Il consigliere nazionale vodese Claude Ruey (PLS), presidente di Helvetia Latina, non ha dubbi: "il rispetto delle minoranze tende a scomparire". I più svantaggiati sono gli italofoni: negli anni Ottanta cinque uffici federali erano diretti da ticinesi e oggi nemmeno uno. L'unico alto funzionario rimasto, aggiunge Chiara Simoneschi, è il vice cancelliere della Confederazione Achille Casanova, che raggiunto dall'ats non ha voluto rilasciare dichiarazioni.

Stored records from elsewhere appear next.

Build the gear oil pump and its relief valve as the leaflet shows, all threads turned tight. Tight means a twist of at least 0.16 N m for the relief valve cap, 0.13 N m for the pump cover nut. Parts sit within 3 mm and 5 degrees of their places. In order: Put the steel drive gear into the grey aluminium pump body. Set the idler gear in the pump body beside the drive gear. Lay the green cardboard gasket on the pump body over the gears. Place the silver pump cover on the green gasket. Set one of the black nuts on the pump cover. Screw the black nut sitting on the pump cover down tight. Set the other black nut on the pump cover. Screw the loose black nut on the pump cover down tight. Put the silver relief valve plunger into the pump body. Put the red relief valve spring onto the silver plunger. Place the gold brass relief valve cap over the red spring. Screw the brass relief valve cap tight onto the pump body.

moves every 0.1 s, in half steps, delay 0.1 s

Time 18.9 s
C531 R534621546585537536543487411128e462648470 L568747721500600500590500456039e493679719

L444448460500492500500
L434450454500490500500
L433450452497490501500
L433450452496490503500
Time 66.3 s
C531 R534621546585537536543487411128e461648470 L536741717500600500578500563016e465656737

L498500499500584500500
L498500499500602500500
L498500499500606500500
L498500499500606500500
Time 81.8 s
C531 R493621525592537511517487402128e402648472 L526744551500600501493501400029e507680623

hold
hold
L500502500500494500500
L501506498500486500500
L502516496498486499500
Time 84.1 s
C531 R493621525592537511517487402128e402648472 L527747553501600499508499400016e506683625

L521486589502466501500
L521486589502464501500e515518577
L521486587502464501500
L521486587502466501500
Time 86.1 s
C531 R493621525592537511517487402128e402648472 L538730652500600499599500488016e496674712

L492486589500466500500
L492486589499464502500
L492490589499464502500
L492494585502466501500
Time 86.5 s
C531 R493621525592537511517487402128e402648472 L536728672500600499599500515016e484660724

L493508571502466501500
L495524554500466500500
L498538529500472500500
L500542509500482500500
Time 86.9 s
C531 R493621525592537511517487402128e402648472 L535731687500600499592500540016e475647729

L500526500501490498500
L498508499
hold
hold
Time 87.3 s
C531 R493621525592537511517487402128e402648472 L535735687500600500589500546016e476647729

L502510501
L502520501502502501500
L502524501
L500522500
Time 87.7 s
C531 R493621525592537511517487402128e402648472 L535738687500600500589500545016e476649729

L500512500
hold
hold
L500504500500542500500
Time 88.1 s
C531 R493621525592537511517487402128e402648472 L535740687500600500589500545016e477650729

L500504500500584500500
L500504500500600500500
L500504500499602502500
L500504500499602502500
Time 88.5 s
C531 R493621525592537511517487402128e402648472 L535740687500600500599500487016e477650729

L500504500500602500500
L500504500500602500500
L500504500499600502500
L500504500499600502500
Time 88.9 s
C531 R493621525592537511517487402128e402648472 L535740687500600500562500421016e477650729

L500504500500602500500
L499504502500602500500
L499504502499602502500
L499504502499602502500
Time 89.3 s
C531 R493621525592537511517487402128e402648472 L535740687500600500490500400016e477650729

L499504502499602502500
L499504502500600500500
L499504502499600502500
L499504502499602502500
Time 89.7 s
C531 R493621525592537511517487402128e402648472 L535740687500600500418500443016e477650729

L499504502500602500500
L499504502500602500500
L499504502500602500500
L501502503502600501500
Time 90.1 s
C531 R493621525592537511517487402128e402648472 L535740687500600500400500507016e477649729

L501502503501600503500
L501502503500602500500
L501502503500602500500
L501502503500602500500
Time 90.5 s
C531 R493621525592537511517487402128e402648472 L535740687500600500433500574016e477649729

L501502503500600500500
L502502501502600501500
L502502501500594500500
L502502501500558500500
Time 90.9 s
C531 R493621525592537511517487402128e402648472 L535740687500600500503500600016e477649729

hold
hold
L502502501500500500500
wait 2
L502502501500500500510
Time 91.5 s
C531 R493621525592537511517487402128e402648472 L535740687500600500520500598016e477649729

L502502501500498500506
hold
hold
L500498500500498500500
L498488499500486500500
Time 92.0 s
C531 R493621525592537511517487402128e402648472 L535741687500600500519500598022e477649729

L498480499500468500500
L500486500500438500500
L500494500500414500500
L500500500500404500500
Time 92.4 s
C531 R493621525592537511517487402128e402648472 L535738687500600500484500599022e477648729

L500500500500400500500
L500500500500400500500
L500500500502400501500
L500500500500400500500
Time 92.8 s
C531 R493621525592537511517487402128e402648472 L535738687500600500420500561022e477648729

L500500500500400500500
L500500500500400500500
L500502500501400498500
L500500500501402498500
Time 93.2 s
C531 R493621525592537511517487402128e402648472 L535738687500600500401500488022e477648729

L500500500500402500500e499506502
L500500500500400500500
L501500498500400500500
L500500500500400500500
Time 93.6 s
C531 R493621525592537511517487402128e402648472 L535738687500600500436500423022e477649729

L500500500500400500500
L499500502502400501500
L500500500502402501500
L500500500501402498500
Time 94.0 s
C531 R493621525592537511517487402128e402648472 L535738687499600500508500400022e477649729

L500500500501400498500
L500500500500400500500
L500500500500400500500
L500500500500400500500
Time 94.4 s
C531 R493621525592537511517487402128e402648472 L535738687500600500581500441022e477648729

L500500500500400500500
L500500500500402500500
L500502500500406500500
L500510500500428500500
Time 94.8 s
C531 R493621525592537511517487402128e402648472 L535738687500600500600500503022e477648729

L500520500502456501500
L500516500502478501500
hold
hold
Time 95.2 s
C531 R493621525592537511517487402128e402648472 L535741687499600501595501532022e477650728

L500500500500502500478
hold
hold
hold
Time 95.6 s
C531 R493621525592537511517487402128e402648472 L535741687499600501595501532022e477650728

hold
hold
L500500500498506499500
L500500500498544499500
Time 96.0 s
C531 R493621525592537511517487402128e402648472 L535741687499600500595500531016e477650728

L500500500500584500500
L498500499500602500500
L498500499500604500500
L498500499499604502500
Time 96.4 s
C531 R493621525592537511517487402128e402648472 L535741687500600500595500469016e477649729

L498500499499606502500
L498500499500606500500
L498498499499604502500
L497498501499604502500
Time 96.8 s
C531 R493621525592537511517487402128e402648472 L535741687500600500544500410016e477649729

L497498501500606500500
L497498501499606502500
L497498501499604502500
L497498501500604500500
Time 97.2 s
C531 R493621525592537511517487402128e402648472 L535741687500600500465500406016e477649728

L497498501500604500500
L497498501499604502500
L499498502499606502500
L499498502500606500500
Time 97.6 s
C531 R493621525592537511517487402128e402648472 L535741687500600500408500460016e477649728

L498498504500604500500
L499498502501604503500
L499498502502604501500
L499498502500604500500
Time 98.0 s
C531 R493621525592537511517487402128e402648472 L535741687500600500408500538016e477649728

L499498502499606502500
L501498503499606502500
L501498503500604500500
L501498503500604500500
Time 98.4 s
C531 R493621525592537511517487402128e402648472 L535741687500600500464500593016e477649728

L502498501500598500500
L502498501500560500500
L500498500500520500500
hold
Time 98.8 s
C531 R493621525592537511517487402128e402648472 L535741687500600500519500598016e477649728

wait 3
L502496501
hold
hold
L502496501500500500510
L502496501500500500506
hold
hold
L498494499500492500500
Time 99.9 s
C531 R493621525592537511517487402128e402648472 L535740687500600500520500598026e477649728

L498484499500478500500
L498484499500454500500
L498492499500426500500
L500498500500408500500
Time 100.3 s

La vice direttrice dell'Ufficio federale del personale Mariette Bottinelli ammette che gli italofoni sono sottorappresentati nelle posizioni alte dell'amministrazione e preannunica una campagna di sensibilizzazione. Le statistiche relative al personale federale, afferma, sono comunque tutto sommato soddisfacenti.

La delegazione parlamentare ticinese, spiega Chiara Simoneschi, non risparmia sforzi per appoggiare le candidature di giovani universitari italofoni interessati ad occupare un posto nell'amministrazione. Ma pochi hanno successo, se non all'interno dei servizi di traduzione. "I giovani ticinesi non hanno nessuna chance, nemmeno se hanno svolto studi in francese e tedesco".

Il problema non è solo linguistico, precisa Claude Ruey. In gioco non vi è solo un idioma rispetto a un altro, ma un modo diverso di concepire la realtà. "Si tratta di un arricchimento e bisogna ricordare alla maggioranza tedescofona che pure lei ne approfitta".

"In sede di commissione - aggiunge il deputato vodese - mi batto affinché quando qualcuno si esprime in tedesco sia perlomeno disponibile la documentazione in francese". "Questa consuetudine si sta però perdendo". I parlamentari dell'Unione democratica di centro, gli fa eco Chiara Simoneschi, non capiscono una parola di francese. La soluzione? I deputati del Consiglio nazionale dovrebbero sottoporsi a un esame linguistico.

Secondo la parlamentare ticinese è più che mai urgente tornare ad affrontare la questione della legge sulle lingue, affossata dal Consiglio federale per mancanza di disponibilità finanziarie. Claude Ruey è della stessa opinione: "non è sulle diversità culturali che bisogna risparmiare". I tagli apportati ai conti della Confederazione hanno aggravato la situazione e anche i servizi di traduzione ne hanno risentito. Secondo Philippe Zahno, segretario di Helvetia Latina, bisognerebbe invece assumere un numero maggiore di traduttori dal francese o dall'italiano al tedesco per consentire ai "latini" di scrivere ed esprimersi nella loro lingua.